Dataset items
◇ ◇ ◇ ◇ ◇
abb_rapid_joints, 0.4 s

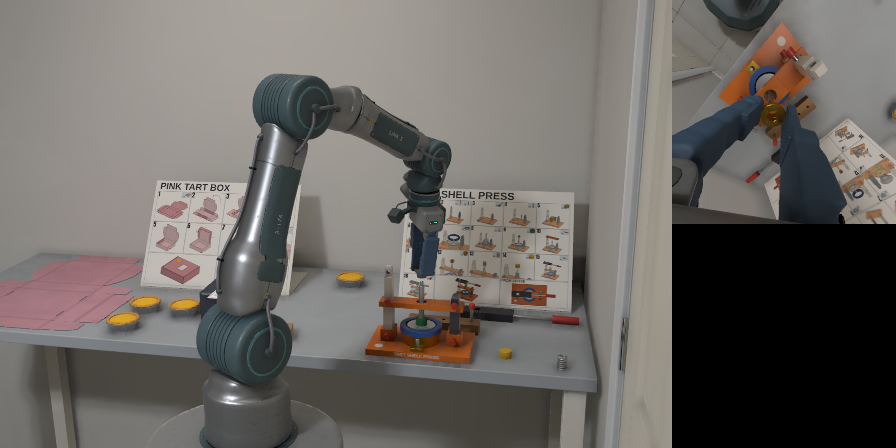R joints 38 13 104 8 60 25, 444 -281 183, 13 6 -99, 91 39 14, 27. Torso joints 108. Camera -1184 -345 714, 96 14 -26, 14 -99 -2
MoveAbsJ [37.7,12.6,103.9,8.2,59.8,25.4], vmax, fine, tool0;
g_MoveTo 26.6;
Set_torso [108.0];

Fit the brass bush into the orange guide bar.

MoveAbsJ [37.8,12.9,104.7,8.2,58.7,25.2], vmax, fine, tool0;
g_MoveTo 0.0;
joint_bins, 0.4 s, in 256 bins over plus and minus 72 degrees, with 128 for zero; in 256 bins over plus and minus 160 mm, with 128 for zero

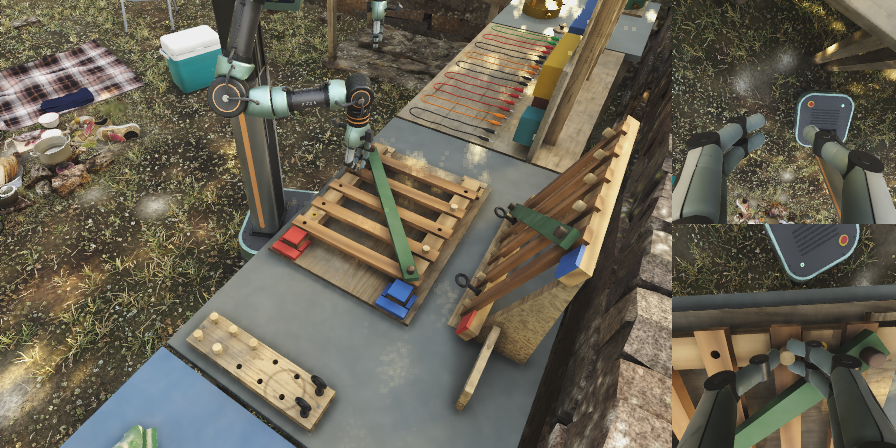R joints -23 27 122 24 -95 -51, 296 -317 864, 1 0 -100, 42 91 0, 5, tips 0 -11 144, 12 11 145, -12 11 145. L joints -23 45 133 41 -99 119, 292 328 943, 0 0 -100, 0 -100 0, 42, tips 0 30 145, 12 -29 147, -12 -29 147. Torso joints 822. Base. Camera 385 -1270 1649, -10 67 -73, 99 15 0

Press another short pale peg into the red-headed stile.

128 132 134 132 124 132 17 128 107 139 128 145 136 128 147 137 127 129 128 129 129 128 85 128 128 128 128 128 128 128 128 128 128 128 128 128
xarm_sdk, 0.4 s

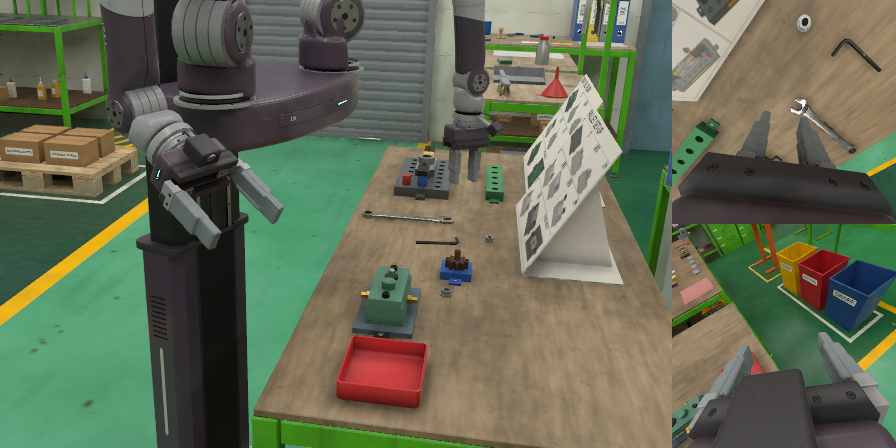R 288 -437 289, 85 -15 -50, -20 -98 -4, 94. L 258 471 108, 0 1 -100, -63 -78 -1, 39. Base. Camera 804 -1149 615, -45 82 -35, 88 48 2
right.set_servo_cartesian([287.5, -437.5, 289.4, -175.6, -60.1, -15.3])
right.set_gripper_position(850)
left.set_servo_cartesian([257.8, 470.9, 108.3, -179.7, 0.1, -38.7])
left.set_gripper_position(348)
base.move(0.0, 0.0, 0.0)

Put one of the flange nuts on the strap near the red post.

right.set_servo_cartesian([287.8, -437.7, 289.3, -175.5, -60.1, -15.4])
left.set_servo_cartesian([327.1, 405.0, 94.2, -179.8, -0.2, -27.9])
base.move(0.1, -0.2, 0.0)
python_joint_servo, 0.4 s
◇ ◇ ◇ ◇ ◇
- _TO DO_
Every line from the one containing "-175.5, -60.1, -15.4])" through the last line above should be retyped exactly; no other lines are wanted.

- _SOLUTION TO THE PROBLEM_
right.set_servo_cartesian([287.8, -437.7, 289.3, -175.5, -60.1, -15.4])
left.set_servo_cartesian([327.1, 405.0, 94.2, -179.8, -0.2, -27.9])
base.move(0.1, -0.2, 0.0)
python_joint_servo, 0.4 s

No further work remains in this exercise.